We’re about to enter the phase of our presidential season that might be called The Pivot. With both the Democrats and Republicans having settled on their presumptive nominees, the candidates will start trying to appeal to the independents who don’t participate in the primary process.

That’s one reason why John McCain has talked about global warming in recent weeks: Conservatives remain skeptical of it, but other voters may want to hear him address the issue.

I’ve looked forward to The Pivot for one simple reason: Democrats now have a chance rethink the harmful things they’ve said about free trade for much of this year.

A few months ago, it got so ugly that when Senator Obama was scrambling for votes in Ohio, he talked openly about quitting the North American Free Trade Agreement. “I think we should use the hammer of a potential opt-out,” he threatened. At the very least, he promised to “renegotiate” this pact with our two most important trading partners.

This is madness. Every day, the United States, Canada, and Mexico trade more than $2 billion in goods and services. Almost 30 percent of America’s international trade is with these two nations. Since NAFTA was passed, our gross domestic product has grown by 50 percent and we’ve created 26 million new jobs.
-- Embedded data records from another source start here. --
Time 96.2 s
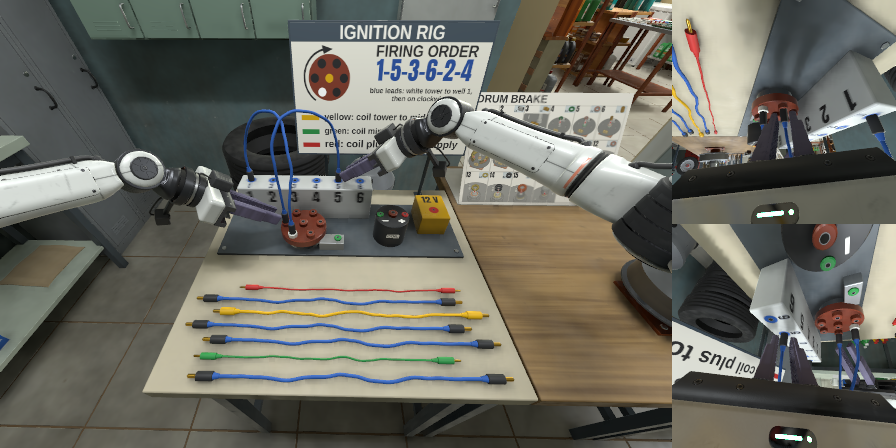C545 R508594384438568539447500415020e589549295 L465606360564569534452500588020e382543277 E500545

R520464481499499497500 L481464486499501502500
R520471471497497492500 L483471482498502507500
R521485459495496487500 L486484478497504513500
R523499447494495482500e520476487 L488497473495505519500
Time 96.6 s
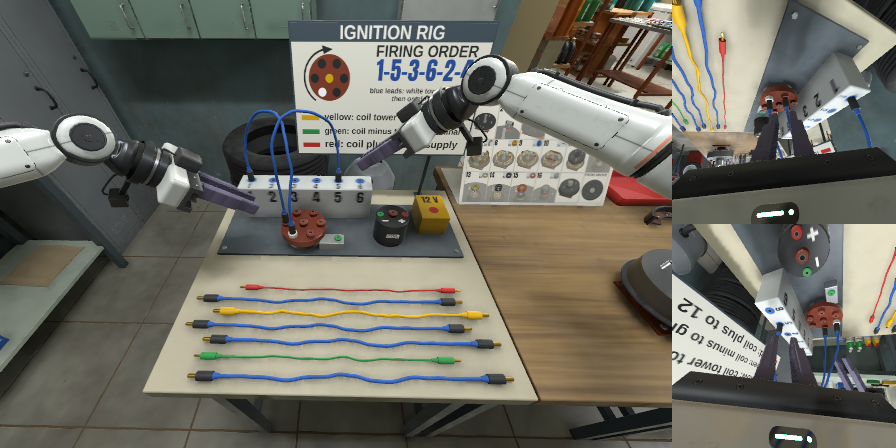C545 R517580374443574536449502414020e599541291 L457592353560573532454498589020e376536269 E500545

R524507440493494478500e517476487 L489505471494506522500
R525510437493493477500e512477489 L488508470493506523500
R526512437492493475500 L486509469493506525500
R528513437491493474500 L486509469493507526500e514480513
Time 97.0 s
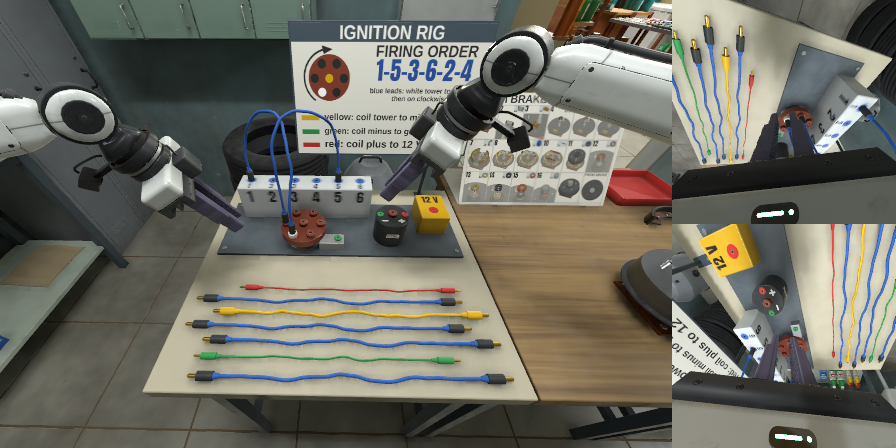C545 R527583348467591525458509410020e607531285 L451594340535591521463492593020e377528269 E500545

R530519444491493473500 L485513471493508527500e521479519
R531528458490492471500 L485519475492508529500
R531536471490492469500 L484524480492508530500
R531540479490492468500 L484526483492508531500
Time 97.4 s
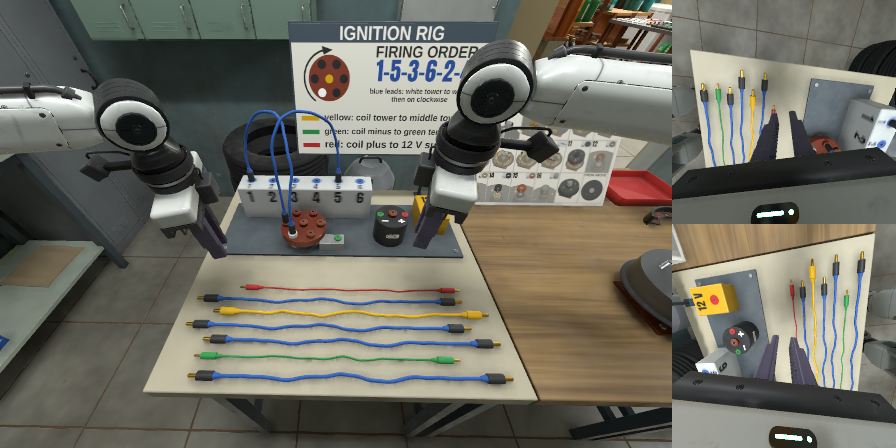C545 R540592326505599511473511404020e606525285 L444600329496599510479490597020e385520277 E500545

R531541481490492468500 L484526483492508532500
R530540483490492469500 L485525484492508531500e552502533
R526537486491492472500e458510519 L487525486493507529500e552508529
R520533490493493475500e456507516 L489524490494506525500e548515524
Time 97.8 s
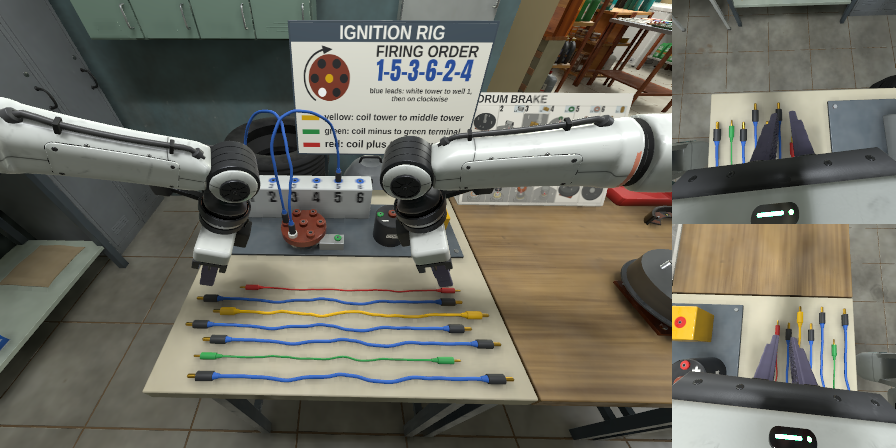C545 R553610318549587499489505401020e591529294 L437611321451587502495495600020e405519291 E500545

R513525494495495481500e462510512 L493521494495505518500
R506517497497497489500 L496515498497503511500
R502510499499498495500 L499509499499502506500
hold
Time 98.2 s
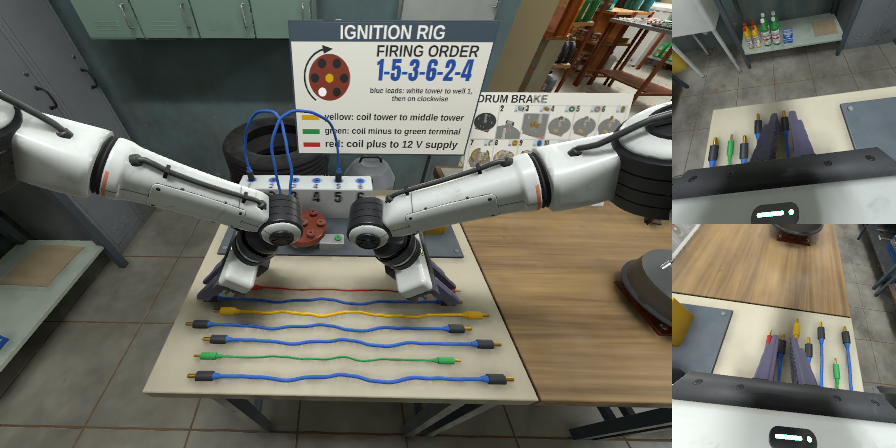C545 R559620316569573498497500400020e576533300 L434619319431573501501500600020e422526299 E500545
Obama’s attacks on free trade haven’t earned him much praise from the rest of the world, which is suddenly apprehensive about an economic isolationist taking up residence in the White House. “It is very irresponsible, in my view, to pretend to people that we can disengage from international trade,” warned Peter Mandelson, the European Union’s trade chief.

The good news is that Obama is a savvy politician who knows that protectionism won’t play everywhere. Last month, when he was campaigning in Indiana, he acknowledged a simple truth: “We’re going to have to trade.”

Indeed, we are–especially when exports are a genuine strength in an economy that’s showing signs of stress.

More recently, Obama has indicated that he really doesn’t intend to wage a war on trade. In an interview with Fortune this week, he seemed to suggest that his attacks on NAFTA were too harsh. “Sometimes during campaigns the rhetoric gets overheated and amplified,” he said. “Politicians are always guilty of that, and I don’t exempt myself.”

He has made other positive statements as well. “I believe in free trade,” he said on CNBC last week. “As somebody who lived overseas, who has family overseas, I’ve seen what’s happened in terms of rising living standards around the globe. And that’s a good thing for America; it’s good for our national security.”

Unfortunately, the senator went on to bash trade that lifts “corporate profits.” You would think that he’d realize that a lot of Americans actually work for corporations and own shares of stock in them. Still, this is progress. A logical next step might involve building upon his support of last year’s free-trade agreement with Peru and embracing a similar pact with Colombia.

At the very least, Senator Obama should start listening to what some of his fellow Democrats are saying.

Speaker Nancy Pelosi and the House of Representatives, writes former Carter administration official C. Fred Bergsten, have “hamstrung U.S. trade policy and created the gravest threat to the global trading system in decades.” Bergsten’s think tank, the Peterson Institute for International Economics, calculates that trade liberalization since the Second World War has enriched the United States by $1 trillion annually and that gains of another $500 billion per year are within reach.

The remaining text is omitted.